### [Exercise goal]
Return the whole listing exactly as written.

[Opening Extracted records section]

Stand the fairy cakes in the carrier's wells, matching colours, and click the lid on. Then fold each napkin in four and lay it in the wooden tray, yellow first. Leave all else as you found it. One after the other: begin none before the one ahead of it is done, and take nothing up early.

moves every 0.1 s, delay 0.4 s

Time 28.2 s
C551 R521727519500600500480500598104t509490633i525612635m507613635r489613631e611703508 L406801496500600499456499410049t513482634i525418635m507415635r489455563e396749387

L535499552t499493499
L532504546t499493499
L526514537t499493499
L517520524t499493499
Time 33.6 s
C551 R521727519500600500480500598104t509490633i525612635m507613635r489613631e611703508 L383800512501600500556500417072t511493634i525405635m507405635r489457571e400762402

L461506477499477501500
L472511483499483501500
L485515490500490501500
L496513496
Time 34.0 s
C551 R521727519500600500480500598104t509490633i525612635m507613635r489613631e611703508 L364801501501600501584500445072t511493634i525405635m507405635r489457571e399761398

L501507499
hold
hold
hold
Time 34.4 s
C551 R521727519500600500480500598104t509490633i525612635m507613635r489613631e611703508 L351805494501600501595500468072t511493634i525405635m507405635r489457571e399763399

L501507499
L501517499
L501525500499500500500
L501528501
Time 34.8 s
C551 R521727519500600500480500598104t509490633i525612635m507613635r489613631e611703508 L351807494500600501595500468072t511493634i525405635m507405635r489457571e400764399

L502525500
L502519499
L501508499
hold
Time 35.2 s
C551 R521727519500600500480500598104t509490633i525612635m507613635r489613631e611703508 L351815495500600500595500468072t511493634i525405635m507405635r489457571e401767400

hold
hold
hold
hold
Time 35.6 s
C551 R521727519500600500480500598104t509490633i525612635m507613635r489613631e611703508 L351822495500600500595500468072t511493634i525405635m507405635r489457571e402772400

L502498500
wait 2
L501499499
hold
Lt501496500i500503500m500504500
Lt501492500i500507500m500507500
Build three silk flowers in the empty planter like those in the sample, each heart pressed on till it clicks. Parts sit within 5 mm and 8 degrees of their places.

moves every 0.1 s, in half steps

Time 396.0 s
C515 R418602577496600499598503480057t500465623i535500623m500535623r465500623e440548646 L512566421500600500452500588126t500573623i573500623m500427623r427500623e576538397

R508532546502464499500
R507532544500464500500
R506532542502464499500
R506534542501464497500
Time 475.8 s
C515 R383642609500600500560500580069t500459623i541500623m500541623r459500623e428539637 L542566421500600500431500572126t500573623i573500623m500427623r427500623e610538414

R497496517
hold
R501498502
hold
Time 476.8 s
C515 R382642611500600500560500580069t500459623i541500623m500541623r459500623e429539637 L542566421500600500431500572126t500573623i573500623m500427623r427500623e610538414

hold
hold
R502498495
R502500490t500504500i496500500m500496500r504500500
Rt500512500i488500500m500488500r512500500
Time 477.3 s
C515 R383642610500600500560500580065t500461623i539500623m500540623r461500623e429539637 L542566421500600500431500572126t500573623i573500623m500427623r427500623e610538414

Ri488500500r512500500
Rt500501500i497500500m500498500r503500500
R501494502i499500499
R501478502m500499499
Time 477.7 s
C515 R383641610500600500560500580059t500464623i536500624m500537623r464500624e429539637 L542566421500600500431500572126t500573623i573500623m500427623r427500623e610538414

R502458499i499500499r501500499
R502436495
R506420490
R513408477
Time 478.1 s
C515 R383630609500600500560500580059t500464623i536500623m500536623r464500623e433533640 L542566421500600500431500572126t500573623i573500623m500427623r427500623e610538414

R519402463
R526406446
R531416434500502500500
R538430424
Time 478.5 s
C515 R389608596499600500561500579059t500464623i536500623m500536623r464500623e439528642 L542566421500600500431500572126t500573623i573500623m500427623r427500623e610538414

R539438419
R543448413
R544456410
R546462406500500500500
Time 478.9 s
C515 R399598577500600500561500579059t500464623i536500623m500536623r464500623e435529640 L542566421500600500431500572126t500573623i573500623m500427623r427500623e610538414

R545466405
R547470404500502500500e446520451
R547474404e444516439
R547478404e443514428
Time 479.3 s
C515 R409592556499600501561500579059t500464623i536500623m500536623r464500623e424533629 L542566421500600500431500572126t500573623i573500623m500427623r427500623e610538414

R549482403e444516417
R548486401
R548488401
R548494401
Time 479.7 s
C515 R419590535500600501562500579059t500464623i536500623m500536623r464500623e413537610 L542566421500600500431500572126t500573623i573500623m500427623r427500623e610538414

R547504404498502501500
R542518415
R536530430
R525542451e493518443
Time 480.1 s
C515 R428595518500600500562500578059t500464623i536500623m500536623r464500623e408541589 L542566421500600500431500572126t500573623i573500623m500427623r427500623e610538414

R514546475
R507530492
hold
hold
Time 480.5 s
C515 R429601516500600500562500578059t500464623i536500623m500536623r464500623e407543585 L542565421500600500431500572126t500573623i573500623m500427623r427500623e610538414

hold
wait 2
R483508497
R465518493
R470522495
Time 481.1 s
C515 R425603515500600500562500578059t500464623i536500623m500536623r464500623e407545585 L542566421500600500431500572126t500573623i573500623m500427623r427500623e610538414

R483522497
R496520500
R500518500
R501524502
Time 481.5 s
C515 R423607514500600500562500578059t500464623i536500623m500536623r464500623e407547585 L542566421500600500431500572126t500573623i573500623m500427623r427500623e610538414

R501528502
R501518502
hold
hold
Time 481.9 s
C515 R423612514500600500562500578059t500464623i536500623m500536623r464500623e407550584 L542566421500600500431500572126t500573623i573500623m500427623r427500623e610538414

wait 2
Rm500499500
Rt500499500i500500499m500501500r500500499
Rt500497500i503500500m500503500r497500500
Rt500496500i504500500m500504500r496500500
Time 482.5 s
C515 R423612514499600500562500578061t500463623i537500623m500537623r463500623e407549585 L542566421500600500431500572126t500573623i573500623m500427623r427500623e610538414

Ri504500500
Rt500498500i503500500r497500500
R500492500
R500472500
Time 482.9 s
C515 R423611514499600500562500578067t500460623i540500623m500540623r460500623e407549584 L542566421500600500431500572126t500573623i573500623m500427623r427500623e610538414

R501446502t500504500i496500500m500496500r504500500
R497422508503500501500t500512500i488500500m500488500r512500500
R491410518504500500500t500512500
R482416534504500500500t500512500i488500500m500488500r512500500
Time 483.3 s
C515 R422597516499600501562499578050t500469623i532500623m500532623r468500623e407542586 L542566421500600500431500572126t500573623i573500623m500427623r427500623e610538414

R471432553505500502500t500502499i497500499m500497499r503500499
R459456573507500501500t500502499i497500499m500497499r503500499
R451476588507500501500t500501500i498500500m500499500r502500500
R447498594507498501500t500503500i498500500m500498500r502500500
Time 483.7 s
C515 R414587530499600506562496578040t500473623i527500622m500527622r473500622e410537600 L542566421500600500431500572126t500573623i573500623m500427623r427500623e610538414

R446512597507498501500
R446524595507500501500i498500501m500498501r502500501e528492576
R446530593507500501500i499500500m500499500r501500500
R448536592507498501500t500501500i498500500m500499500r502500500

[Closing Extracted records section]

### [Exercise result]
Stand the fairy cakes in the carrier's wells, matching colours, and click the lid on. Then fold each napkin in four and lay it in the wooden tray, yellow first. Leave all else as you found it. One after the other: begin none before the one ahead of it is done, and take nothing up early.

moves every 0.1 s, delay 0.4 s

Time 28.2 s
C551 R521727519500600500480500598104t509490633i525612635m507613635r489613631e611703508 L406801496500600499456499410049t513482634i525418635m507415635r489455563e396749387

L535499552t499493499
L532504546t499493499
L526514537t499493499
L517520524t499493499
Time 33.6 s
C551 R521727519500600500480500598104t509490633i525612635m507613635r489613631e611703508 L383800512501600500556500417072t511493634i525405635m507405635r489457571e400762402

L461506477499477501500
L472511483499483501500
L485515490500490501500
L496513496
Time 34.0 s
C551 R521727519500600500480500598104t509490633i525612635m507613635r489613631e611703508 L364801501501600501584500445072t511493634i525405635m507405635r489457571e399761398

L501507499
hold
hold
hold
Time 34.4 s
C551 R521727519500600500480500598104t509490633i525612635m507613635r489613631e611703508 L351805494501600501595500468072t511493634i525405635m507405635r489457571e399763399

L501507499
L501517499
L501525500499500500500
L501528501
Time 34.8 s
C551 R521727519500600500480500598104t509490633i525612635m507613635r489613631e611703508 L351807494500600501595500468072t511493634i525405635m507405635r489457571e400764399

L502525500
L502519499
L501508499
hold
Time 35.2 s
C551 R521727519500600500480500598104t509490633i525612635m507613635r489613631e611703508 L351815495500600500595500468072t511493634i525405635m507405635r489457571e401767400

hold
hold
hold
hold
Time 35.6 s
C551 R521727519500600500480500598104t509490633i525612635m507613635r489613631e611703508 L351822495500600500595500468072t511493634i525405635m507405635r489457571e402772400

L502498500
wait 2
L501499499
hold
Lt501496500i500503500m500504500
Lt501492500i500507500m500507500
Build three silk flowers in the empty planter like those in the sample, each heart pressed on till it clicks. Parts sit within 5 mm and 8 degrees of their places.

moves every 0.1 s, in half steps

Time 396.0 s
C515 R418602577496600499598503480057t500465623i535500623m500535623r465500623e440548646 L512566421500600500452500588126t500573623i573500623m500427623r427500623e576538397

R508532546502464499500
R507532544500464500500
R506532542502464499500
R506534542501464497500
Time 475.8 s
C515 R383642609500600500560500580069t500459623i541500623m500541623r459500623e428539637 L542566421500600500431500572126t500573623i573500623m500427623r427500623e610538414

R497496517
hold
R501498502
hold
Time 476.8 s
C515 R382642611500600500560500580069t500459623i541500623m500541623r459500623e429539637 L542566421500600500431500572126t500573623i573500623m500427623r427500623e610538414

hold
hold
R502498495
R502500490t500504500i496500500m500496500r504500500
Rt500512500i488500500m500488500r512500500
Time 477.3 s
C515 R383642610500600500560500580065t500461623i539500623m500540623r461500623e429539637 L542566421500600500431500572126t500573623i573500623m500427623r427500623e610538414

Ri488500500r512500500
Rt500501500i497500500m500498500r503500500
R501494502i499500499
R501478502m500499499
Time 477.7 s
C515 R383641610500600500560500580059t500464623i536500624m500537623r464500624e429539637 L542566421500600500431500572126t500573623i573500623m500427623r427500623e610538414

R502458499i499500499r501500499
R502436495
R506420490
R513408477
Time 478.1 s
C515 R383630609500600500560500580059t500464623i536500623m500536623r464500623e433533640 L542566421500600500431500572126t500573623i573500623m500427623r427500623e610538414

R519402463
R526406446
R531416434500502500500
R538430424
Time 478.5 s
C515 R389608596499600500561500579059t500464623i536500623m500536623r464500623e439528642 L542566421500600500431500572126t500573623i573500623m500427623r427500623e610538414

R539438419
R543448413
R544456410
R546462406500500500500
Time 478.9 s
C515 R399598577500600500561500579059t500464623i536500623m500536623r464500623e435529640 L542566421500600500431500572126t500573623i573500623m500427623r427500623e610538414

R545466405
R547470404500502500500e446520451
R547474404e444516439
R547478404e443514428
Time 479.3 s
C515 R409592556499600501561500579059t500464623i536500623m500536623r464500623e424533629 L542566421500600500431500572126t500573623i573500623m500427623r427500623e610538414

R549482403e444516417
R548486401
R548488401
R548494401
Time 479.7 s
C515 R419590535500600501562500579059t500464623i536500623m500536623r464500623e413537610 L542566421500600500431500572126t500573623i573500623m500427623r427500623e610538414

R547504404498502501500
R542518415
R536530430
R525542451e493518443
Time 480.1 s
C515 R428595518500600500562500578059t500464623i536500623m500536623r464500623e408541589 L542566421500600500431500572126t500573623i573500623m500427623r427500623e610538414

R514546475
R507530492
hold
hold
Time 480.5 s
C515 R429601516500600500562500578059t500464623i536500623m500536623r464500623e407543585 L542565421500600500431500572126t500573623i573500623m500427623r427500623e610538414

hold
wait 2
R483508497
R465518493
R470522495
Time 481.1 s
C515 R425603515500600500562500578059t500464623i536500623m500536623r464500623e407545585 L542566421500600500431500572126t500573623i573500623m500427623r427500623e610538414

R483522497
R496520500
R500518500
R501524502
Time 481.5 s
C515 R423607514500600500562500578059t500464623i536500623m500536623r464500623e407547585 L542566421500600500431500572126t500573623i573500623m500427623r427500623e610538414

R501528502
R501518502
hold
hold
Time 481.9 s
C515 R423612514500600500562500578059t500464623i536500623m500536623r464500623e407550584 L542566421500600500431500572126t500573623i573500623m500427623r427500623e610538414

wait 2
Rm500499500
Rt500499500i500500499m500501500r500500499
Rt500497500i503500500m500503500r497500500
Rt500496500i504500500m500504500r496500500
Time 482.5 s
C515 R423612514499600500562500578061t500463623i537500623m500537623r463500623e407549585 L542566421500600500431500572126t500573623i573500623m500427623r427500623e610538414

Ri504500500
Rt500498500i503500500r497500500
R500492500
R500472500
Time 482.9 s
C515 R423611514499600500562500578067t500460623i540500623m500540623r460500623e407549584 L542566421500600500431500572126t500573623i573500623m500427623r427500623e610538414

R501446502t500504500i496500500m500496500r504500500
R497422508503500501500t500512500i488500500m500488500r512500500
R491410518504500500500t500512500
R482416534504500500500t500512500i488500500m500488500r512500500
Time 483.3 s
C515 R422597516499600501562499578050t500469623i532500623m500532623r468500623e407542586 L542566421500600500431500572126t500573623i573500623m500427623r427500623e610538414

R471432553505500502500t500502499i497500499m500497499r503500499
R459456573507500501500t500502499i497500499m500497499r503500499
R451476588507500501500t500501500i498500500m500499500r502500500
R447498594507498501500t500503500i498500500m500498500r502500500
Time 483.7 s
C515 R414587530499600506562496578040t500473623i527500622m500527622r473500622e410537600 L542566421500600500431500572126t500573623i573500623m500427623r427500623e610538414

R446512597507498501500
R446524595507500501500i498500501m500498501r502500501e528492576
R446530593507500501500i499500500m500499500r501500500
R448536592507498501500t500501500i498500500m500499500r502500500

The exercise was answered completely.